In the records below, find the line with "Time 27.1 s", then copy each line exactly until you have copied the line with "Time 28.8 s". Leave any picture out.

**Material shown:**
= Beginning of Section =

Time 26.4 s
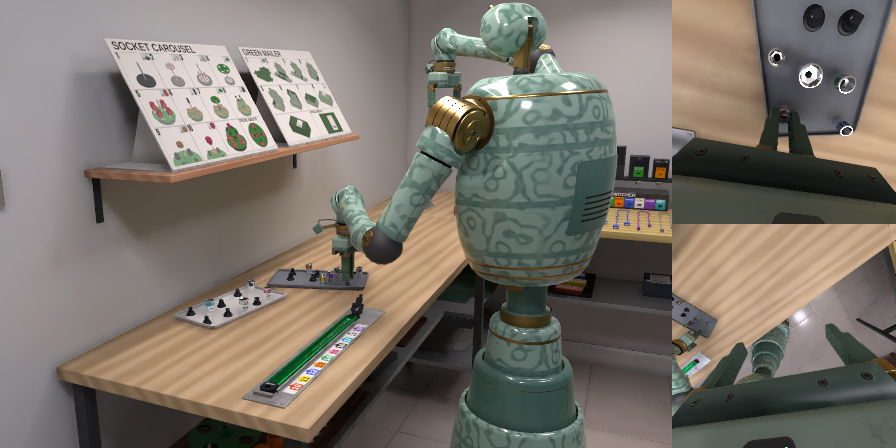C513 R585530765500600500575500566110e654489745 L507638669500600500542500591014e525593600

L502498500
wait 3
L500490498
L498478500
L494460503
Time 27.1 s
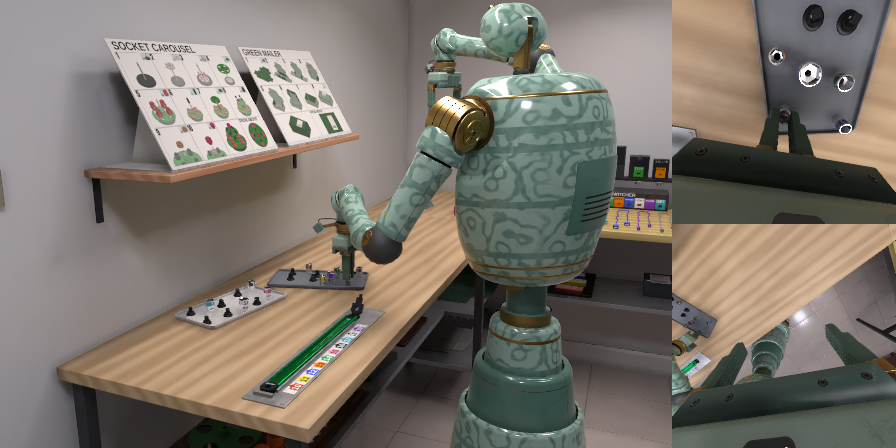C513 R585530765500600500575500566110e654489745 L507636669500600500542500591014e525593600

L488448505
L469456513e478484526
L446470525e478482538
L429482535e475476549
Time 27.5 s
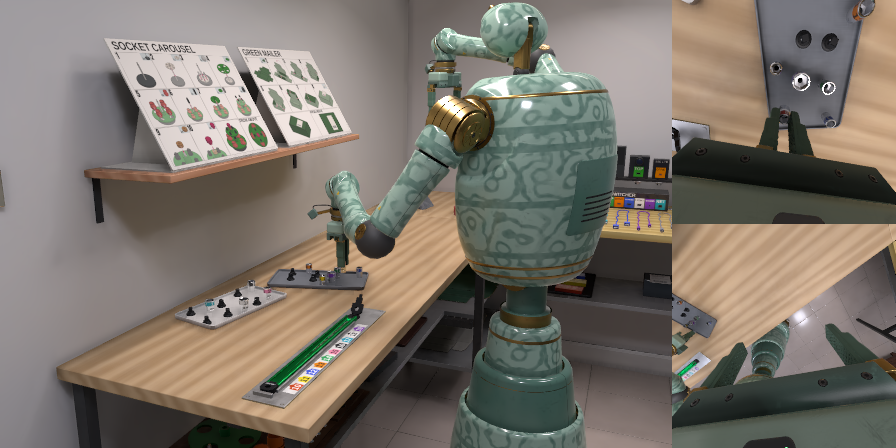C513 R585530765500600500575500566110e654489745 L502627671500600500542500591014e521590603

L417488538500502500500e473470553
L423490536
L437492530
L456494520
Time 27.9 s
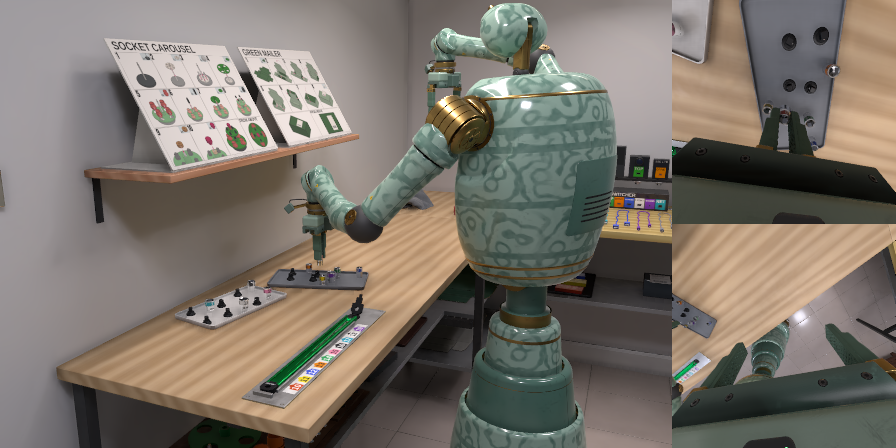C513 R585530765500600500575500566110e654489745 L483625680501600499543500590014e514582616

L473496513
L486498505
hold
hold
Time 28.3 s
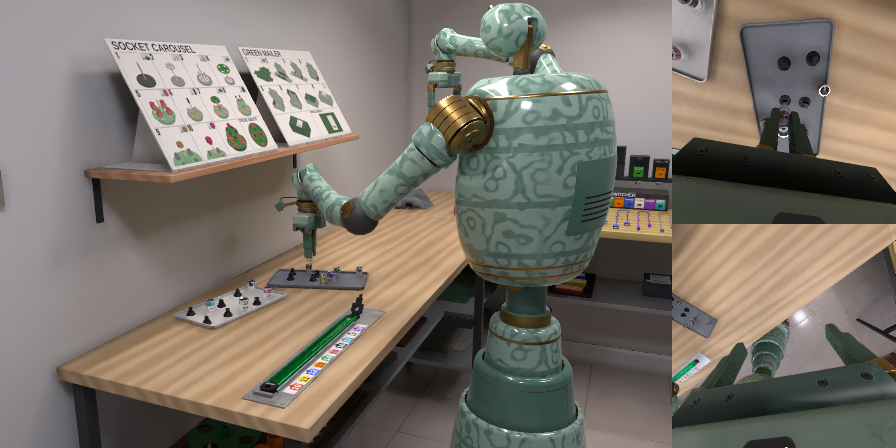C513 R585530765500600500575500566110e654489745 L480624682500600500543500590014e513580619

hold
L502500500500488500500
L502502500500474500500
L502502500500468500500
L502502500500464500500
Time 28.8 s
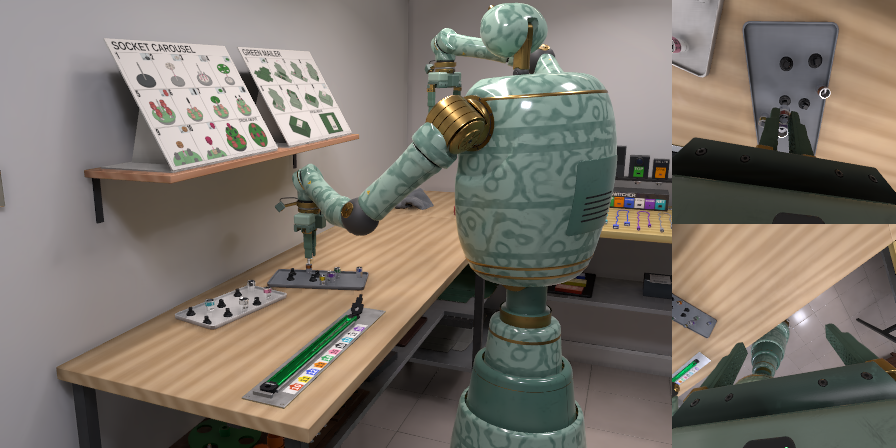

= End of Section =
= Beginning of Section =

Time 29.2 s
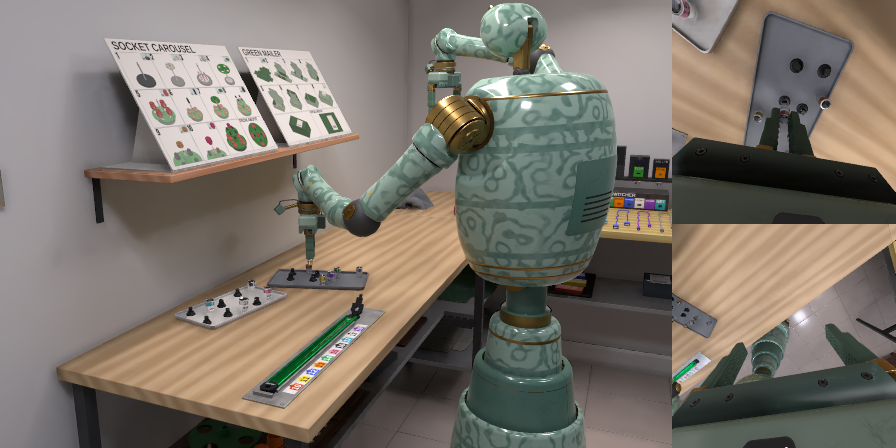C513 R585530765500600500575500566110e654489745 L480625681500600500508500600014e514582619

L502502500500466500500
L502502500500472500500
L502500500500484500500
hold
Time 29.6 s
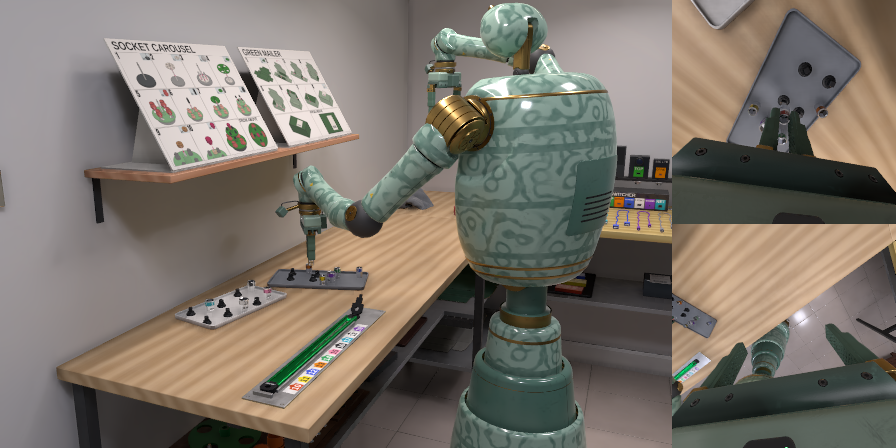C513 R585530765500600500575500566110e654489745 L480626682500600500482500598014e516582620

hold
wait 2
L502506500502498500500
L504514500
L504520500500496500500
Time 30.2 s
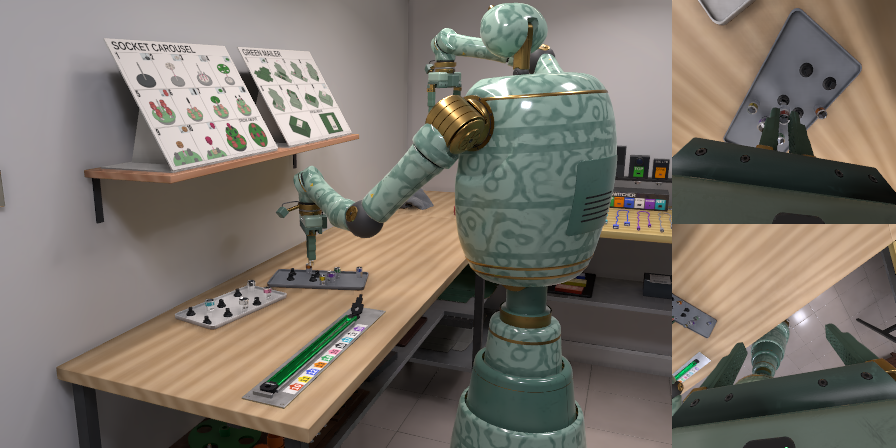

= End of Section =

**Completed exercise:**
Time 27.1 s
C513 R585530765500600500575500566110e654489745 L507636669500600500542500591014e525593600

L488448505
L469456513e478484526
L446470525e478482538
L429482535e475476549
Time 27.5 s
C513 R585530765500600500575500566110e654489745 L502627671500600500542500591014e521590603

L417488538500502500500e473470553
L423490536
L437492530
L456494520
Time 27.9 s
C513 R585530765500600500575500566110e654489745 L483625680501600499543500590014e514582616

L473496513
L486498505
hold
hold
Time 28.3 s
C513 R585530765500600500575500566110e654489745 L480624682500600500543500590014e513580619

hold
L502500500500488500500
L502502500500474500500
L502502500500468500500
L502502500500464500500
Time 28.8 s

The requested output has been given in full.